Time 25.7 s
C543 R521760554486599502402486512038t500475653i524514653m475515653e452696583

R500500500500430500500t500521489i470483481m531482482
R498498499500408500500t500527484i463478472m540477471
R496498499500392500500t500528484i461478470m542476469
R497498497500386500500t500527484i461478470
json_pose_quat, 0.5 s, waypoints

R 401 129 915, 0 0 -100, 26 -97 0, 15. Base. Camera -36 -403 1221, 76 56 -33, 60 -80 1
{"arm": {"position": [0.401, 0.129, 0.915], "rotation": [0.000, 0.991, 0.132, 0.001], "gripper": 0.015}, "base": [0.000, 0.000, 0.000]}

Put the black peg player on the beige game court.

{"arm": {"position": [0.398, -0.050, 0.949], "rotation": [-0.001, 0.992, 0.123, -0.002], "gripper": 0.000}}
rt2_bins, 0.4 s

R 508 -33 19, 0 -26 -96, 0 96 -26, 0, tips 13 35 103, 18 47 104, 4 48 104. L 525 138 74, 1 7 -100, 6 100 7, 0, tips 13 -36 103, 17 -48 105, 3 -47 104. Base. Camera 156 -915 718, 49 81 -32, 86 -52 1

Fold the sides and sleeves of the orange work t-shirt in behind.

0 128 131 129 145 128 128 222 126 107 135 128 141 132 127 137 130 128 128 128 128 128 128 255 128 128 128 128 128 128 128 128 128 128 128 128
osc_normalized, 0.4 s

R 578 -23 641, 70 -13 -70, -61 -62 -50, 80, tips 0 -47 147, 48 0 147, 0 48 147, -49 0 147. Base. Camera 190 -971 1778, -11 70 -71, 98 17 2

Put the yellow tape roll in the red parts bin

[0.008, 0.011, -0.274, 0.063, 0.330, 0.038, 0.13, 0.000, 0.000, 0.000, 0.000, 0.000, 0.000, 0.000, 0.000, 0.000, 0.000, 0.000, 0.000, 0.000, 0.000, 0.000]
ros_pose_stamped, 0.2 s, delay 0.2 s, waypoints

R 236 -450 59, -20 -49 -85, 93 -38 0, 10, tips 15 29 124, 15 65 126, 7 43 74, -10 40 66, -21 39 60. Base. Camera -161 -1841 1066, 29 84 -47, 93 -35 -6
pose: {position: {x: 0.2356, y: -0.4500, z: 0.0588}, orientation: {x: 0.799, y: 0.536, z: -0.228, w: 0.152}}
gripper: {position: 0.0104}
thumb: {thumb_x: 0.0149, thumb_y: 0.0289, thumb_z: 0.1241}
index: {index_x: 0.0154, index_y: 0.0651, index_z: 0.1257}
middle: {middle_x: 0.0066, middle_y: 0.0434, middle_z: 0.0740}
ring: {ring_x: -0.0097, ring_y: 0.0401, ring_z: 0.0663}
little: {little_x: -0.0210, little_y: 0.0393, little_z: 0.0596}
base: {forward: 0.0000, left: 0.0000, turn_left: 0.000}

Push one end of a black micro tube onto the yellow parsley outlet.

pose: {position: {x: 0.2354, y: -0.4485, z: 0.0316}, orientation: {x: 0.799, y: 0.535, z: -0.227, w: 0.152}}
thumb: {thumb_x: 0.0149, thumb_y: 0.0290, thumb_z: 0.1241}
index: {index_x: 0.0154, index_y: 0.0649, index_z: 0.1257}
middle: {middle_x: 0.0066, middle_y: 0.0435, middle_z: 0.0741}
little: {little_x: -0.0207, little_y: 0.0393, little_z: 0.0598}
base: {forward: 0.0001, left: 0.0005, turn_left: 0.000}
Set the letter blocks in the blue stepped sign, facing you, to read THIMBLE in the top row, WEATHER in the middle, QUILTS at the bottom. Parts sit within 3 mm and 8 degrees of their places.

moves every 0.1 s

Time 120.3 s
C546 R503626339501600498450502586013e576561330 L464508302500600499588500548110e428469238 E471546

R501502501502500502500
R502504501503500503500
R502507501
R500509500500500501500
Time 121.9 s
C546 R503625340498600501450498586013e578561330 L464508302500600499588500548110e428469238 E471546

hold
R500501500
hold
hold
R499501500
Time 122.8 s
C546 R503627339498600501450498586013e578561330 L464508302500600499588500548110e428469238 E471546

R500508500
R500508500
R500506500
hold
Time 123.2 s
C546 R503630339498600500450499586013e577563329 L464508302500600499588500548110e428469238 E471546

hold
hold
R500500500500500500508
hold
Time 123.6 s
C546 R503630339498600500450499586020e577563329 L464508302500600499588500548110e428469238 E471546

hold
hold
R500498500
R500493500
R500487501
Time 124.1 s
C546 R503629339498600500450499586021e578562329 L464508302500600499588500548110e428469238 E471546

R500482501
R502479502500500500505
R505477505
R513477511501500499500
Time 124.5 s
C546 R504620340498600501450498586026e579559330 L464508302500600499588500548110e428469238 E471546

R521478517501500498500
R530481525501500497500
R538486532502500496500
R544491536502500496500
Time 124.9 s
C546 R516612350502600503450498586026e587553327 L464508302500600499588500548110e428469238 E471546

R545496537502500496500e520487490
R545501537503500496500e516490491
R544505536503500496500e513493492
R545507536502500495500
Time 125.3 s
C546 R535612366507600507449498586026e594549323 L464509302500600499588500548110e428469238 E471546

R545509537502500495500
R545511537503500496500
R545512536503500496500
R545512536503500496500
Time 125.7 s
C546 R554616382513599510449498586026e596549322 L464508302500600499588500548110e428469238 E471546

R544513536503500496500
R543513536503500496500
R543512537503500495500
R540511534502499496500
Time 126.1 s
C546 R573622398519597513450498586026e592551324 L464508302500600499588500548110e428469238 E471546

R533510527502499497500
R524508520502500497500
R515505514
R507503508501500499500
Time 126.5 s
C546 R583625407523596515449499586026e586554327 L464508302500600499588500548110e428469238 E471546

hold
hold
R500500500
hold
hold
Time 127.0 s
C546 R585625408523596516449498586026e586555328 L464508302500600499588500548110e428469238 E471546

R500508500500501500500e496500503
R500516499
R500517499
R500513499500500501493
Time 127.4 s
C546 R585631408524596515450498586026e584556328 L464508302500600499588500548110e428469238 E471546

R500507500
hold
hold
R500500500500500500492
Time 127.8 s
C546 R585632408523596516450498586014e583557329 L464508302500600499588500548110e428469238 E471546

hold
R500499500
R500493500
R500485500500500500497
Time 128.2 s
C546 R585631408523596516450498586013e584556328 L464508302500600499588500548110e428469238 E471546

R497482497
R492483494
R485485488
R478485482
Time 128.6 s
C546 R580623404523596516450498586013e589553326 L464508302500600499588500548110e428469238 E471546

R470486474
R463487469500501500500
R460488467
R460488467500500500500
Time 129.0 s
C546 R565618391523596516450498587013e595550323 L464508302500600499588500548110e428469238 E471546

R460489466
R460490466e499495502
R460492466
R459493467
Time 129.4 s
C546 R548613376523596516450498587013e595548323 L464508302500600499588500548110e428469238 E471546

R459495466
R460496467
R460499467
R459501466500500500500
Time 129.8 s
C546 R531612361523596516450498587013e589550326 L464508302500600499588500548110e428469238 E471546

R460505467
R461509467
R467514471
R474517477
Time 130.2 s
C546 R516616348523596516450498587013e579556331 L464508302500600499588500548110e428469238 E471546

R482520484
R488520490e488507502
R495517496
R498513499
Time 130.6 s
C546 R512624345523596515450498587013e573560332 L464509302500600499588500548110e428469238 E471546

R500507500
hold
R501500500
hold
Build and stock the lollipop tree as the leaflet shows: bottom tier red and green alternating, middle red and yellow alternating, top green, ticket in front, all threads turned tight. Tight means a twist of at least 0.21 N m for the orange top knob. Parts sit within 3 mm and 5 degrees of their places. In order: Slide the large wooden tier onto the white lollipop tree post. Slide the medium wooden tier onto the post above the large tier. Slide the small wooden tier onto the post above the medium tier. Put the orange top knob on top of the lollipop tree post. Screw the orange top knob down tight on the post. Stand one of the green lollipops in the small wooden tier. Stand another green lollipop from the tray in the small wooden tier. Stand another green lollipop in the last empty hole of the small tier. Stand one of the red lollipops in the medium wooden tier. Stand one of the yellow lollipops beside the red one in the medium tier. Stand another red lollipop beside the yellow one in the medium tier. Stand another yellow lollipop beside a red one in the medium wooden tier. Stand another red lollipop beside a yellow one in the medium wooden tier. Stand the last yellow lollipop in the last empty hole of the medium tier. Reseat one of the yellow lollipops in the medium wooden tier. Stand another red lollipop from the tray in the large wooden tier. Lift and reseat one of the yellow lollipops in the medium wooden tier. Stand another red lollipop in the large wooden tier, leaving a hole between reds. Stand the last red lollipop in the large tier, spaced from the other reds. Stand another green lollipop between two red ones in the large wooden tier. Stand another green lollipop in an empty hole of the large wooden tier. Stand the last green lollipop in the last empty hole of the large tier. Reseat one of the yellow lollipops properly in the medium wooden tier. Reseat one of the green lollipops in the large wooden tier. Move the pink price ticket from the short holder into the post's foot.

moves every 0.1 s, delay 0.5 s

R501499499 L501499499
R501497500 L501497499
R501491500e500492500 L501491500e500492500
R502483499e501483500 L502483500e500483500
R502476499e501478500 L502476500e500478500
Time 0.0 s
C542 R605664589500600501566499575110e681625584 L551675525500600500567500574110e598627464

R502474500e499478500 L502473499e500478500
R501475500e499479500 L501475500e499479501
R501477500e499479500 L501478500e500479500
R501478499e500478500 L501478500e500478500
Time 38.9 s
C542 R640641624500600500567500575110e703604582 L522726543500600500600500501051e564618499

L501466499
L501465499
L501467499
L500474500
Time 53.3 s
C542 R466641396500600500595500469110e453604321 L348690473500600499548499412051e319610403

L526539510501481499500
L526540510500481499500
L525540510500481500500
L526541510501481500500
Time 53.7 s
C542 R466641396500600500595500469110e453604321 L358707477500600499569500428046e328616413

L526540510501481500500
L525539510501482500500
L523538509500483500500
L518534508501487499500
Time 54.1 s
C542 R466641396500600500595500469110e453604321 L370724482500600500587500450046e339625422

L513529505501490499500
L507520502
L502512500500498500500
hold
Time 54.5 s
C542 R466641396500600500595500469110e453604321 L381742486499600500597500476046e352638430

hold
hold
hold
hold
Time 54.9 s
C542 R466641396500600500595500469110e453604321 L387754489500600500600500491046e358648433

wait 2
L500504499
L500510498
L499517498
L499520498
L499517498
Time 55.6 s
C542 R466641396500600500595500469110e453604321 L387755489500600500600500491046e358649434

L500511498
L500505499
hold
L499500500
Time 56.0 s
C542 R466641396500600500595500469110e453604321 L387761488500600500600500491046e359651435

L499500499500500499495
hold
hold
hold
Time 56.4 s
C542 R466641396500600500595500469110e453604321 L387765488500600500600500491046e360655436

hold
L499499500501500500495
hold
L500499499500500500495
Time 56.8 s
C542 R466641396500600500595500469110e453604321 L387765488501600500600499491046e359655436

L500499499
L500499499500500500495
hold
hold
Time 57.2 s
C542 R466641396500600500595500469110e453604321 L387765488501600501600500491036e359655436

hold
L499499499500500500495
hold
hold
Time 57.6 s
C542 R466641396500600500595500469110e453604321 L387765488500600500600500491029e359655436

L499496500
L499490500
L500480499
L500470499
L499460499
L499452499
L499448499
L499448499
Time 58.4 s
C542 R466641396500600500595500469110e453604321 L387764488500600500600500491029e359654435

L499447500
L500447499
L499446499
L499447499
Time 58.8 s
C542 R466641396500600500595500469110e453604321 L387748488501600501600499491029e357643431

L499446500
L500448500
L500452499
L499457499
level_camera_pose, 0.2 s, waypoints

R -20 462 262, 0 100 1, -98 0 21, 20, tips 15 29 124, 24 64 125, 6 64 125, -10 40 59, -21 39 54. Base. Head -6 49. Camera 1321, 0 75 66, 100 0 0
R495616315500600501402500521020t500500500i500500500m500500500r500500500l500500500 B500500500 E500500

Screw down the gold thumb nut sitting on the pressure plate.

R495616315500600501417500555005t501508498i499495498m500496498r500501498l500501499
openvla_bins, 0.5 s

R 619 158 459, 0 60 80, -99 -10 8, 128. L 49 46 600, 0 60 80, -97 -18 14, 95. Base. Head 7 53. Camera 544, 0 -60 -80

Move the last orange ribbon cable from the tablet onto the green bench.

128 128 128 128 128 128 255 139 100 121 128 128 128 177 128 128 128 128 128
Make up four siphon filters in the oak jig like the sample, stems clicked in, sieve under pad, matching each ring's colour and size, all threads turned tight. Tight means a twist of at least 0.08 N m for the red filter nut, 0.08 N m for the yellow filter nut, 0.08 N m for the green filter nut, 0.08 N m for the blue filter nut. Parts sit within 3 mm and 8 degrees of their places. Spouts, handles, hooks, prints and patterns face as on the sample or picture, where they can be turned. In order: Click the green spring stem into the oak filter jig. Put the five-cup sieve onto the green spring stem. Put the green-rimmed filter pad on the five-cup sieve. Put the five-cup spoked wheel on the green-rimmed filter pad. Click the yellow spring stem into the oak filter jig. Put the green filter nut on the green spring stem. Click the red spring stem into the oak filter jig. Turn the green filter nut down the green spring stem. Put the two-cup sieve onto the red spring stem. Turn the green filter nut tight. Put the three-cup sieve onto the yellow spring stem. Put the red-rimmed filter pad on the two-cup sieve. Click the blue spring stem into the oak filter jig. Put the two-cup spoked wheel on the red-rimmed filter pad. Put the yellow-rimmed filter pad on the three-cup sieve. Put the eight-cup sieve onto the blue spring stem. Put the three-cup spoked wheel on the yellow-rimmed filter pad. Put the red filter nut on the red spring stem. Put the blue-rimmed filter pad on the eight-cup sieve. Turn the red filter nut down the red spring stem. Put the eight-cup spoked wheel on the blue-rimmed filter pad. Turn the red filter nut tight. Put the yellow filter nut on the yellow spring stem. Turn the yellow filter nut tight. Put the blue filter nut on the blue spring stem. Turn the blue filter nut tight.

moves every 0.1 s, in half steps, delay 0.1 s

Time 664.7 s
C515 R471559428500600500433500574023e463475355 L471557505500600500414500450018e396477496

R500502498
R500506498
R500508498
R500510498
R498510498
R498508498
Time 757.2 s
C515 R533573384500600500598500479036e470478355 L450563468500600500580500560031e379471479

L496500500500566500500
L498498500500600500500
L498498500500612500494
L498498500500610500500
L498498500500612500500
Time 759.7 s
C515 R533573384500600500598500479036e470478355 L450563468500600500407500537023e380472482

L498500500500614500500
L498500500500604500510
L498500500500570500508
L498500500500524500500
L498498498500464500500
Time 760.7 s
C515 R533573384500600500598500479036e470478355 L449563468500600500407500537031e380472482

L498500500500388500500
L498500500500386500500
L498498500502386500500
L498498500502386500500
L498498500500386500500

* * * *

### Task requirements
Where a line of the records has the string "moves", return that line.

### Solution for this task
moves every 0.1 s
moves every 0.1 s, delay 0.5 s
moves every 0.1 s, in half steps, delay 0.1 s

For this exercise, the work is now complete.